The Dominant Paradigm
In most countries and at most levels of educational governance, the dominant justification for public investment in education is economic: education produces human capital, human capital drives productivity, and productivity drives prosperity. On this view, the primary purpose of schooling is to equip individuals with the knowledge, skills, and qualifications that labour markets demand. The question "what should schools teach?" is answered, in the first instance, by asking "what do employers need?"
This paradigm has deep roots — in the human capital theory of Becker and Schultz, in the policy frameworks of international organisations like the OECD and World Bank, and in the intuitions of policymakers who must justify public expenditure in terms of measurable economic returns. It is not without merit: there is genuine evidence that education contributes to individual economic mobility and national economic development. But Christensen argues that it is fundamentally paradoxical — that it undermines its own stated goals.
The Paradox
The paradox of education for employment has two dimensions. The first is internal: the forms of knowing that innovative economies most require — critical thinking, creative problem-solving, the capacity for autonomous judgment in novel situations — are precisely the forms of knowing that employment-oriented education most neglects.
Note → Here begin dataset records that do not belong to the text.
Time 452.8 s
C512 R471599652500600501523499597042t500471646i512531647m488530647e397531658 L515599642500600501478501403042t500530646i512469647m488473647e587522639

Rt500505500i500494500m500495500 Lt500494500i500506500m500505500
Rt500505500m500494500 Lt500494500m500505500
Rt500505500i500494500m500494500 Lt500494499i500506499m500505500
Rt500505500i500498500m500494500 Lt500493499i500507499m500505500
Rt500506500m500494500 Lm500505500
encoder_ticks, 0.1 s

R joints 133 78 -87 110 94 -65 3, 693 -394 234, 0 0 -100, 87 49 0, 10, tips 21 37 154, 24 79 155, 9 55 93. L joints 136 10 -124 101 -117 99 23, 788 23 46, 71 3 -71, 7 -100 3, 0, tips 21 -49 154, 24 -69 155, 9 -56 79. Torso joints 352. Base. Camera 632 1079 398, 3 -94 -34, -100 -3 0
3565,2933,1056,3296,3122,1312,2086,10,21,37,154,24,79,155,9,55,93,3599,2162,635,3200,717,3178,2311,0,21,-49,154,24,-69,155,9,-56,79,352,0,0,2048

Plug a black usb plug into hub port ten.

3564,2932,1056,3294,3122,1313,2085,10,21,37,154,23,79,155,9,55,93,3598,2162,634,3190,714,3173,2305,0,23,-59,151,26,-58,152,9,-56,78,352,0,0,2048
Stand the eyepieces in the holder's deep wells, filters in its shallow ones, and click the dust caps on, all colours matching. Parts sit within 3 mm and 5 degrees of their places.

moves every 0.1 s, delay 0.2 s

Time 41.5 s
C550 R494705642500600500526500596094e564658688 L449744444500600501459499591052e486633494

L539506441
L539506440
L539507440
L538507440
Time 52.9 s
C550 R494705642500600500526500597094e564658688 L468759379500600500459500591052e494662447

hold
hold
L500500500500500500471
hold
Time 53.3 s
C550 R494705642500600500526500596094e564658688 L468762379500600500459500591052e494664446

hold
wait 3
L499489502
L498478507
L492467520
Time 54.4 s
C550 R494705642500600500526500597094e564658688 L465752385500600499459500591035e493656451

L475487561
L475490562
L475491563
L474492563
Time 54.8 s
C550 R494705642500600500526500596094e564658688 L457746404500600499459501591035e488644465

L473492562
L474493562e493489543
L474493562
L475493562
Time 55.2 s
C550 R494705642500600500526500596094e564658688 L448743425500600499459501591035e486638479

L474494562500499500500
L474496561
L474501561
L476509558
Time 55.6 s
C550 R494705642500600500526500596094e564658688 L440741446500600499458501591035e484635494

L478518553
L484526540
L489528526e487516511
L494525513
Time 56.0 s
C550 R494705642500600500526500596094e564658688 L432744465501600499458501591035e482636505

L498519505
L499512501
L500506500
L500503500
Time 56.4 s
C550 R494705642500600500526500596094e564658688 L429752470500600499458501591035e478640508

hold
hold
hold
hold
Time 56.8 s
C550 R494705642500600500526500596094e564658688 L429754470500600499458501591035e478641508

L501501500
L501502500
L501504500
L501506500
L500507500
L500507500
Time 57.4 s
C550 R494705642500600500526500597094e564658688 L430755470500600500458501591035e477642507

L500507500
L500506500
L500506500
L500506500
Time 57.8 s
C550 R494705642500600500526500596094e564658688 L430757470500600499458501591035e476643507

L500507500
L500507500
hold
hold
These capacities belong to the domain of knowing-to, which requires the development of genuine rational autonomy. An education system that treats knowing as instrumental — as a means to employment rather than as a constitutive element of human life — systematically fails to develop knowing-to, and thereby fails to produce the very capacities that advanced economies need.
The second dimension is political: by subordinating education to labour market demands, the employment-oriented paradigm makes education a function of economic power rather than a foundation for its critique. Education that prepares students for employment in existing institutional structures cannot simultaneously equip them to evaluate and transform those structures. It reproduces the existing distribution of economic and political power rather than equipping citizens to subject it to rational scrutiny.
An Alternative
The alternative Christensen proposes is not the abandonment of vocational preparation but its subordination to a broader educological purpose. An education oriented toward freedom — toward the development of knowing-to at the postconventional level — will incidentally produce graduates who are more, not less, capable of sophisticated economic participation, because it will have developed the cognitive and dispositional capacities on which genuine professional excellence depends. But it will have done so as a byproduct of a genuinely educational process, not as the primary goal of a training programme.